Transforming growth factor-beta 1 (TGF-beta1) induces angiogenesis through vascular endothelial growth factor (VEGF)-mediated apoptosis.

J Cell Physiol 2009 May;219(2):449-58

The Seymour Cohn Cardiovascular Research Laboratory, Department of Cardiothoracic Surgery, New York, New York 10016, USA.
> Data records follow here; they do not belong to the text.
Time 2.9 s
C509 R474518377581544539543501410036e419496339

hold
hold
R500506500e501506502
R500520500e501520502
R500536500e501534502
VEGF and TGF-beta1 induce angiogenesis but have opposing effects on endothelial cells. VEGF protects endothelial cells from apoptosis; TGF-beta1 induces apoptosis. We have previously shown that VEGF/VEGF receptor-2 (VEGFR2) signaling mediates TGF-beta1 induction of apoptosis. This finding raised an important question: Does this mechanism stimulate or inhibit angiogenesis? Here we report that VEGF-mediated apoptosis is required for TGF-beta1 induction of angiogenesis. In vitro the apoptotic effect of TGF-beta1 on endothelial cells is rapid and followed by a long period in which the cells are refractory to apoptosis induction by TGF-beta1. Inhibition of VEGF/VEGFR2 signaling abrogates formation of cord-like structures by TGF-beta1 with an effect comparable to that of z-VAD, an apoptosis inhibitor. Similarly, genetic deficiency of VEGF abolishes TGF-beta1 upregulation of endothelial cell differentiation and formation of vascular structures in embryoid bodies. In vivo TGF-beta1 induces endothelial cell apoptosis as rapidly as in vitro. Inhibition of VEGF blocks TGF-beta1 induction of both apoptosis and angiogenesis, an effect similar to that of z-VAD. Thus, TGF-beta1 induction of angiogenesis requires a rapid and transient apoptotic effect mediated by VEGF/VEGFR2. This novel, unexpected role of VEGF and VEGFR2 indicates VEGF-mediated apoptosis as a potential target to control angiogenesis.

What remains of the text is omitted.